Core advantage: logarithmic search (O(log n)), guaranteed balance, efficient disk I/O (groups keys in blocks). Solves problems of unbalanced trees (linked lists in worst case).
Design principle: minimize disk I/O operations. Single node access: read multiple keys (block size). Reduces tree height, speeds searches dramatically.
"B-Trees revolutionized database indexing by optimizing for disk I/O patterns. Balanced guarantee ensures predictable performance, making them foundational for modern databases." -- Index structures
B-Tree Properties
Definition
B-Tree of order m: each node has at most m children. Properties: (1) all leaves same depth, (2) all internal nodes (except root) have >= ⌈m/2⌉ children, (3) root has >= 2 children (if not leaf).
Balanced Guarantee
All leaves same depth: no unbalanced branches. Height O(log n) guaranteed. Search, insert, delete all O(log n). Predictable performance.
Key Distribution
Keys sorted within nodes and globally. Node with k children has k-1 keys. Enables binary search within node, guides traversal.
Fill Factor
Nodes at least half full (except root). Ensures efficient space usage. Prevents mostly-empty nodes wasting resources.
Example: B-Tree of Order 3
Max children per node: 3
Max keys: 2
Root: [5, 15]
/ | \
/ | \
[3] [8] [18, 20]
Search 8: root[5,15] -> go middle child [8] found
B-Tree Structure and Organization
Node Structure
Each node contains: keys (sorted), pointers to children. Leaf nodes: no children, contain actual values. Internal nodes: guide traversal.
Key Organization
n keys divide range into n+1 subranges. First key threshold between ranges 1 and 2. Key k separates: all left descendants < k, all right descendants > k.
Node Capacity
Order m determines capacity. For m=3: max 2 keys, 3 children. For m=100: max 99 keys, 100 children.
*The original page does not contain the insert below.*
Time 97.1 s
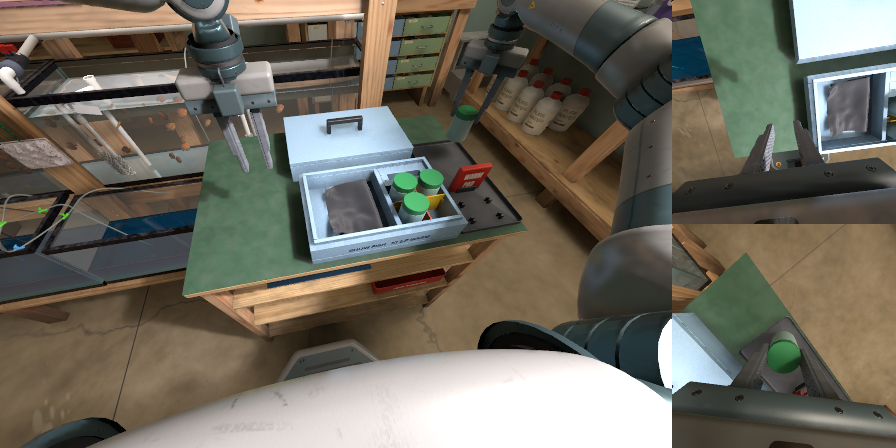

Large order: fewer levels, faster searches.
Disk Block Alignment
Choose order matching disk block size. Typical: 4KB block -> 100-400 keys per node (depending on key size). Single disk read: entire node.
Tree Height
Height h: O(log_m n) where m order, n entries. For m=100, n=1,000,000: height ~3-4. Few disk accesses: excellent performance.
Search Operation
Algorithm
Start root: binary search within node find key or range. Follow child pointer. Repeat until leaf. O(log n) comparisons, log_m n disk accesses.
Example Search (k=8)
Root [5, 15]: 8 between 5 and 15, go middle child
Node [8]: found at index 0
Return value
Range Queries
Search lower bound (left), traverse sequentially to upper bound. Efficient: B-Tree preserves order, can scan range without jumping.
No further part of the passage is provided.